Excited delirium may be invoked, sometimes controversially, as part of the defence when people die following forcible restraint. This condition, although recognised by some healthcare and law enforcement professionals, isn’t listed in the 10th edition (1992) of the WHO’s International Classification of Diseases, nor in the Diagnostic and Statistical Manual (DSM-5) (2013) of the American Psychiatric Association. But on the other hand, an American College of Emergency Physicians Task Force released a White Paper Report in September 2009, describing excited delirium as a “unique syndrome which may be identified by the presence of a distinctive group of clinical and behavioural characteristics that can be recognised in the pre-mortem state”. Excited delirium is also recognised as a distinct entity by the National Association of Medical Examiners and even features in coroners’ reports and investigations by police regulators from the UK and elsewhere.

Irrespective of whether excited delirium is accepted as a diagnosis or not, those who die after forced restraint frequently share some characteristics in common. Subjects are typically males in their thirties, predominantly black or Hispanic, and often physically well-built or obese. They may be under the influence of a psychostimulant drug such as cocaine, methamphetamine, phencyclidine or a synthetic cathinone. They are described as being hyperactive, aggressive, confused, and paranoid.
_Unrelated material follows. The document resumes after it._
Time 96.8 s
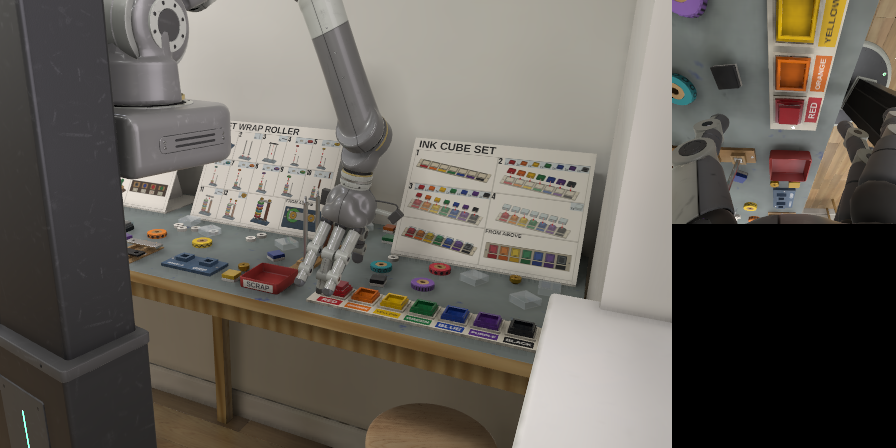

Incoherent shouting, profuse sweating, foaming or drooling at the mouth, feeling hot to the touch, heat intolerance- leading to undressing or even nudity, and a remarkable insensitivity to pain coexist with prolonged and strenuous attempts to resist arrest, often with shows of superhuman strength.

Extremely agitated people can die from asphyxia as they are being subdued. Forcible restraint in a prone, face-down, position may restrict their breathing, as may the strangling grip of a chokehold or the localised pressure from a knee on the neck or the weight of a body on the chest. Many police training documents emphasise that while a face-down position may facilitate the application of handcuffs, the face-up position should be resumed as soon as the handcuffs are on. Asphyxiation, either positional or compressional, typically produces a bluish discolouration (cyanosis) and swelling of the face. Air hunger may lead to complaints of an inability to breathe. The noisy, gurgling and gasping, breathing of a partially obstructed airway is soon replaced by the silence of total airway obstruction and respiratory arrest, at which point the subject gives up the struggle and rapidly fades away.

Excited delirium is considered to be a medical emergency, just like some other conditions that closely resemble it, such as those caused by drug reactions or substance abuse. This means that the victim should be promptly transported to hospital once suitably restrained. The aims are to rapidly sedate and cool down the victim, while simultaneously propping up the circulatory system by the infusion of intravenous fluids. There is always a window of opportunity to save life, as excited delirium is most unlikely to lead to death at the scene of an incident, in a person who has not been restrained.

There have been long-standing concerns within certain circles in America over the disproportionate use of heavy-handed tactics while apprehending black and Hispanic suspects. The George Floyd case is being seen as a test case for frontline policing during racially sensitive situations in the US and the outcome will be eagerly awaited by many. It remains for the jury to decide whether Floyd was indeed murdered, thereby signalling the need for improvements in the ways police respond to potentially high-risk suspects within their communities. Given the mixed track record of community policing in America, the prognosis remains uncertain, at least for the time being.